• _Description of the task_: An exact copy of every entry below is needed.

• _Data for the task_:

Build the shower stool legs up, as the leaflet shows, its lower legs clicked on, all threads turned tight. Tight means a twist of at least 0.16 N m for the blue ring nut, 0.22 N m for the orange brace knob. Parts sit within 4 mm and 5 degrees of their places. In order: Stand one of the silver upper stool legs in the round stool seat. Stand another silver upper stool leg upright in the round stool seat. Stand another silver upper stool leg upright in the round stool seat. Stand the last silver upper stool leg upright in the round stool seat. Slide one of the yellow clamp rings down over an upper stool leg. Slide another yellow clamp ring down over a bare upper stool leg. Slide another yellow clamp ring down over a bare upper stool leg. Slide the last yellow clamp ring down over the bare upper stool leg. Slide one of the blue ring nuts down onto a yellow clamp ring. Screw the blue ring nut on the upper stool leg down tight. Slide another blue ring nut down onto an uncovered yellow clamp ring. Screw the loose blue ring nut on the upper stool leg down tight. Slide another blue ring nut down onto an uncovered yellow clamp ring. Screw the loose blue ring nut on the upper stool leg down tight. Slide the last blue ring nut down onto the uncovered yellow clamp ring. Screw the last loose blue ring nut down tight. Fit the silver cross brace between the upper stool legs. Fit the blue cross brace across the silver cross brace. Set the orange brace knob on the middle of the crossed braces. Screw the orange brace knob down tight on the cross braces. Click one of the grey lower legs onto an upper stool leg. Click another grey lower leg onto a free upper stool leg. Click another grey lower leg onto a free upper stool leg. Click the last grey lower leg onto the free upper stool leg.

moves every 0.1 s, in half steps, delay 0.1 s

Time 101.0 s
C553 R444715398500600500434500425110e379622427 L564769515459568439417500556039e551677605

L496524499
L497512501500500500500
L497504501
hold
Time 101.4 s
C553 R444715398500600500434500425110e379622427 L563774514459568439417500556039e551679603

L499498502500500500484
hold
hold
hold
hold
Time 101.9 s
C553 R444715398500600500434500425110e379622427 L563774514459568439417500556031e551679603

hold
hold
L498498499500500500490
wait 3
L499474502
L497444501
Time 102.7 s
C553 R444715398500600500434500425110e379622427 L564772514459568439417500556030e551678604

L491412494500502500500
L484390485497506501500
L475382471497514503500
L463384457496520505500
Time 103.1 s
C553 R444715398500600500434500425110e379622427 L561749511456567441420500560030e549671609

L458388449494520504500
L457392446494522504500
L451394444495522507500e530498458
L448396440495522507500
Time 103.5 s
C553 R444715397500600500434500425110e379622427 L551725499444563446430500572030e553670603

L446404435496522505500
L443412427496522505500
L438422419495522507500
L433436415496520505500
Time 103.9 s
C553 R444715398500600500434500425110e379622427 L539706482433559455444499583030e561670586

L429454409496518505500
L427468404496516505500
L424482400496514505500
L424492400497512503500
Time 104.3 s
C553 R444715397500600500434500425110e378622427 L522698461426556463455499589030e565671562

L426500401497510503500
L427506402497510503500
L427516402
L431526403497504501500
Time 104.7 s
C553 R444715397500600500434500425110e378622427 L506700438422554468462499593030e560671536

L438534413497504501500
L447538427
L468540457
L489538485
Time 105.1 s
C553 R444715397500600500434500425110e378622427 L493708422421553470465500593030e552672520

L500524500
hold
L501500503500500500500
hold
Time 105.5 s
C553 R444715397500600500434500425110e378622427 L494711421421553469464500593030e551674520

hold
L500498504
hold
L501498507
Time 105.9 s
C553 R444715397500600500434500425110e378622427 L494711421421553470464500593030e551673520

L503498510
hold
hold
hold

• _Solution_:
Build the shower stool legs up, as the leaflet shows, its lower legs clicked on, all threads turned tight. Tight means a twist of at least 0.16 N m for the blue ring nut, 0.22 N m for the orange brace knob. Parts sit within 4 mm and 5 degrees of their places. In order: Stand one of the silver upper stool legs in the round stool seat. Stand another silver upper stool leg upright in the round stool seat. Stand another silver upper stool leg upright in the round stool seat. Stand the last silver upper stool leg upright in the round stool seat. Slide one of the yellow clamp rings down over an upper stool leg. Slide another yellow clamp ring down over a bare upper stool leg. Slide another yellow clamp ring down over a bare upper stool leg. Slide the last yellow clamp ring down over the bare upper stool leg. Slide one of the blue ring nuts down onto a yellow clamp ring. Screw the blue ring nut on the upper stool leg down tight. Slide another blue ring nut down onto an uncovered yellow clamp ring. Screw the loose blue ring nut on the upper stool leg down tight. Slide another blue ring nut down onto an uncovered yellow clamp ring. Screw the loose blue ring nut on the upper stool leg down tight. Slide the last blue ring nut down onto the uncovered yellow clamp ring. Screw the last loose blue ring nut down tight. Fit the silver cross brace between the upper stool legs. Fit the blue cross brace across the silver cross brace. Set the orange brace knob on the middle of the crossed braces. Screw the orange brace knob down tight on the cross braces. Click one of the grey lower legs onto an upper stool leg. Click another grey lower leg onto a free upper stool leg. Click another grey lower leg onto a free upper stool leg. Click the last grey lower leg onto the free upper stool leg.

moves every 0.1 s, in half steps, delay 0.1 s

Time 101.0 s
C553 R444715398500600500434500425110e379622427 L564769515459568439417500556039e551677605

L496524499
L497512501500500500500
L497504501
hold
Time 101.4 s
C553 R444715398500600500434500425110e379622427 L563774514459568439417500556039e551679603

L499498502500500500484
hold
hold
hold
hold
Time 101.9 s
C553 R444715398500600500434500425110e379622427 L563774514459568439417500556031e551679603

hold
hold
L498498499500500500490
wait 3
L499474502
L497444501
Time 102.7 s
C553 R444715398500600500434500425110e379622427 L564772514459568439417500556030e551678604

L491412494500502500500
L484390485497506501500
L475382471497514503500
L463384457496520505500
Time 103.1 s
C553 R444715398500600500434500425110e379622427 L561749511456567441420500560030e549671609

L458388449494520504500
L457392446494522504500
L451394444495522507500e530498458
L448396440495522507500
Time 103.5 s
C553 R444715397500600500434500425110e379622427 L551725499444563446430500572030e553670603

L446404435496522505500
L443412427496522505500
L438422419495522507500
L433436415496520505500
Time 103.9 s
C553 R444715398500600500434500425110e379622427 L539706482433559455444499583030e561670586

L429454409496518505500
L427468404496516505500
L424482400496514505500
L424492400497512503500
Time 104.3 s
C553 R444715397500600500434500425110e378622427 L522698461426556463455499589030e565671562

L426500401497510503500
L427506402497510503500
L427516402
L431526403497504501500
Time 104.7 s
C553 R444715397500600500434500425110e378622427 L506700438422554468462499593030e560671536

L438534413497504501500
L447538427
L468540457
L489538485
Time 105.1 s
C553 R444715397500600500434500425110e378622427 L493708422421553470465500593030e552672520

L500524500
hold
L501500503500500500500
hold
Time 105.5 s
C553 R444715397500600500434500425110e378622427 L494711421421553469464500593030e551674520

hold
L500498504
hold
L501498507
Time 105.9 s
C553 R444715397500600500434500425110e378622427 L494711421421553470464500593030e551673520

L503498510
hold
hold
hold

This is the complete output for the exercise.